At that moment, the audio from all sources suddenly began blasting out very bizarre sounds that were stepping on and breaking up everybody else.
“What the shit is that?” An Li managed through the direct to ship link that was the only one not affected.
“It’s—it’s music!” Randi responded, confused and amazed. “Some kind of Hindu or Buddhist chanting against some exotic instruments.”
“Damn! That’s one smart worm! Can you get through to the shuttle or Achmed at all? This link’s only good to the base where you are unless the shuttle activates its emergency communicator, and I suspect that’s not a good option with all the other power, particularly weapons, on. Damn!”

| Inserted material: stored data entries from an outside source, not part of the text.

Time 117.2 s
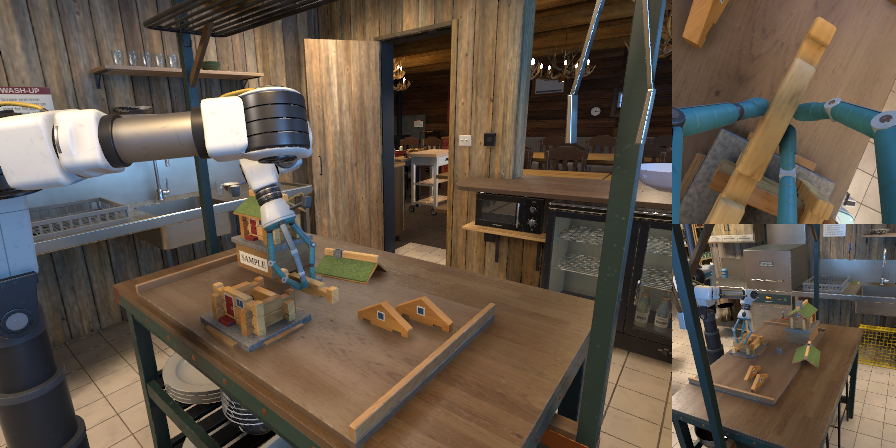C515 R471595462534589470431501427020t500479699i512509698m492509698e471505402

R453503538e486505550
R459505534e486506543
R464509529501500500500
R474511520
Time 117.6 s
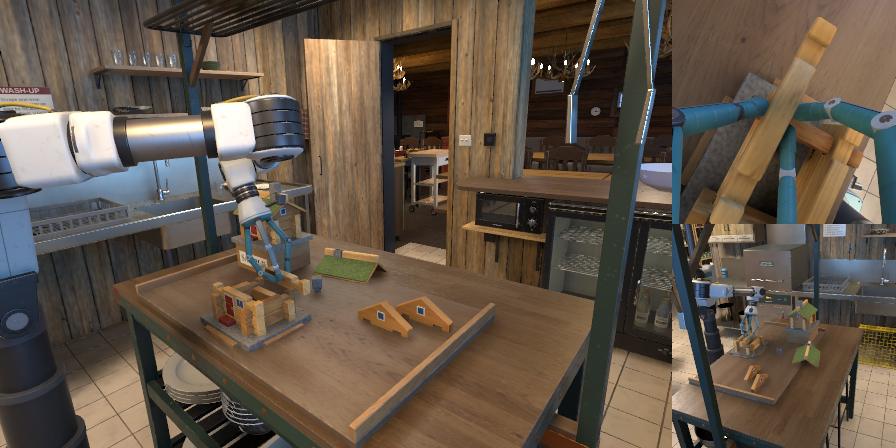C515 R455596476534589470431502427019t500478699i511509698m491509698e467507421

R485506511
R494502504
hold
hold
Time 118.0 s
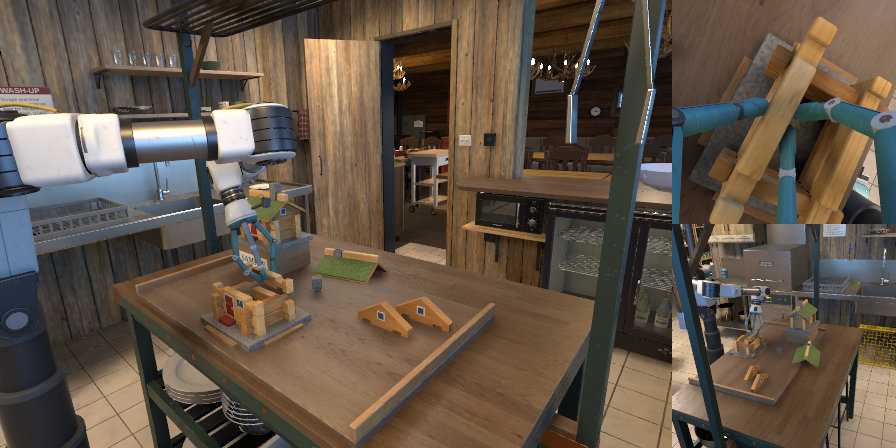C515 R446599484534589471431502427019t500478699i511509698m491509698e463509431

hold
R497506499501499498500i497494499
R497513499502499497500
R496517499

Queson set the intercom on full scan. It scanned tens of thousands of frequencies in the blink of an eye, but it just kept locking on different south Asian music or eerie, rhythmic chants.
“It’s got a repertoire, but no signals ground-to-ground are getting around the jamming,” she reported. “I’m getting video, but no audio, but I suspect that’s the next thing to jam. Lucky’s got her keyboard active but either it’s being jammed, too, or she’s really rusty actually typing out anything. It’s mostly garbage.”
“How’re your keyboard skills?” An wanted to know.
“Rusty, but competent.”
“Pull it out and send, ‘Do you want to abort?’ That gives her a yes or no. She should be able to manage that.”
Queson turned and found the release and brought out the keyboard. It was a last-ditch antique transmitting on an equally ancient frequency, but it was often the only way to get through in high-interference regions.